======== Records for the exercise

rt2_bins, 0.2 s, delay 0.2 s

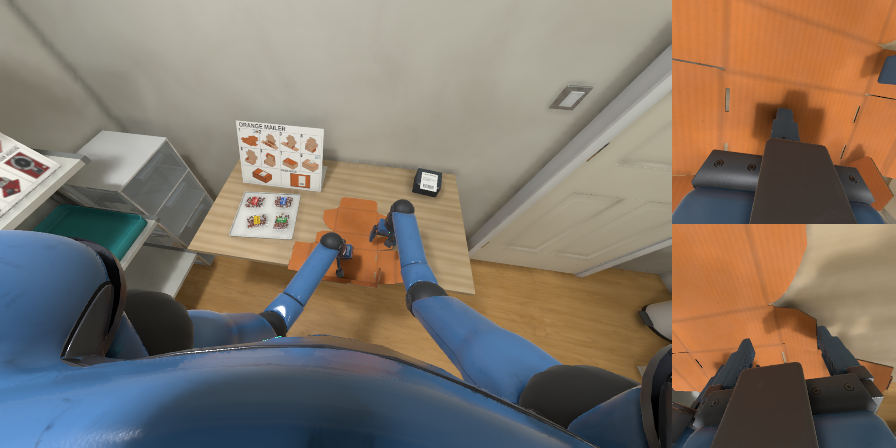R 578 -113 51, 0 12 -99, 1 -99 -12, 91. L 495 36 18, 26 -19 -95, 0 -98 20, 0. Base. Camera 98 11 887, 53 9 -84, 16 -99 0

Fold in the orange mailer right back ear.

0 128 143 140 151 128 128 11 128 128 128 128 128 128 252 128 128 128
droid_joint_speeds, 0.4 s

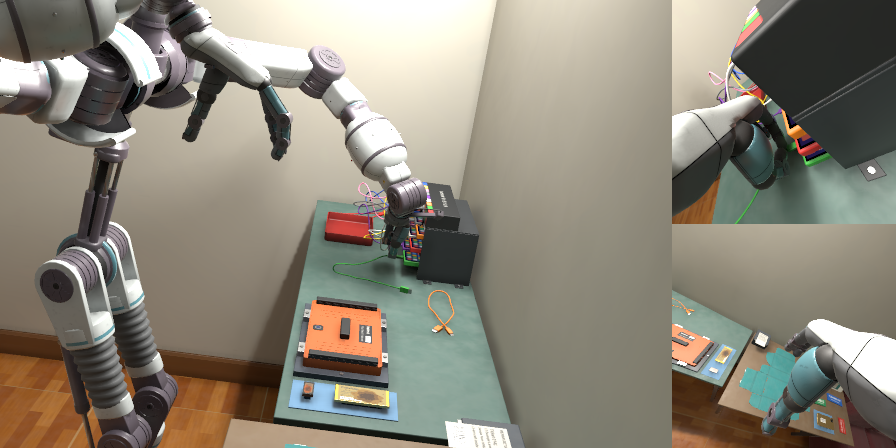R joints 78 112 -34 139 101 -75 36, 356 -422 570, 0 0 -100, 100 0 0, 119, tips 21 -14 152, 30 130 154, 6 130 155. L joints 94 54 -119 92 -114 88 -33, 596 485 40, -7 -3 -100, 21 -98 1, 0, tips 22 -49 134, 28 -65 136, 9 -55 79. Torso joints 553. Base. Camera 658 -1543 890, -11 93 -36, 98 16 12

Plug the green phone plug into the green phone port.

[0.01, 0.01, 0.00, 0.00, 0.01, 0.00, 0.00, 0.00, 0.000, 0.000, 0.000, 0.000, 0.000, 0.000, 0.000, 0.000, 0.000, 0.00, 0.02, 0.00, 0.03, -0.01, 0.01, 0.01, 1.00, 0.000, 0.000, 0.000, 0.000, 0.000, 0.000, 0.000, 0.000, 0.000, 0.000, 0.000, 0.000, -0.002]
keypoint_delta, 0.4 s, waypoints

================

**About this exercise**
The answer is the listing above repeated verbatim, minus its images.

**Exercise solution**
rt2_bins, 0.2 s, delay 0.2 s

R 578 -113 51, 0 12 -99, 1 -99 -12, 91. L 495 36 18, 26 -19 -95, 0 -98 20, 0. Base. Camera 98 11 887, 53 9 -84, 16 -99 0

Fold in the orange mailer right back ear.

0 128 143 140 151 128 128 11 128 128 128 128 128 128 252 128 128 128
droid_joint_speeds, 0.4 s

R joints 78 112 -34 139 101 -75 36, 356 -422 570, 0 0 -100, 100 0 0, 119, tips 21 -14 152, 30 130 154, 6 130 155. L joints 94 54 -119 92 -114 88 -33, 596 485 40, -7 -3 -100, 21 -98 1, 0, tips 22 -49 134, 28 -65 136, 9 -55 79. Torso joints 553. Base. Camera 658 -1543 890, -11 93 -36, 98 16 12

Plug the green phone plug into the green phone port.

[0.01, 0.01, 0.00, 0.00, 0.01, 0.00, 0.00, 0.00, 0.000, 0.000, 0.000, 0.000, 0.000, 0.000, 0.000, 0.000, 0.000, 0.00, 0.02, 0.00, 0.03, -0.01, 0.01, 0.01, 1.00, 0.000, 0.000, 0.000, 0.000, 0.000, 0.000, 0.000, 0.000, 0.000, 0.000, 0.000, 0.000, -0.002]
keypoint_delta, 0.4 s, waypoints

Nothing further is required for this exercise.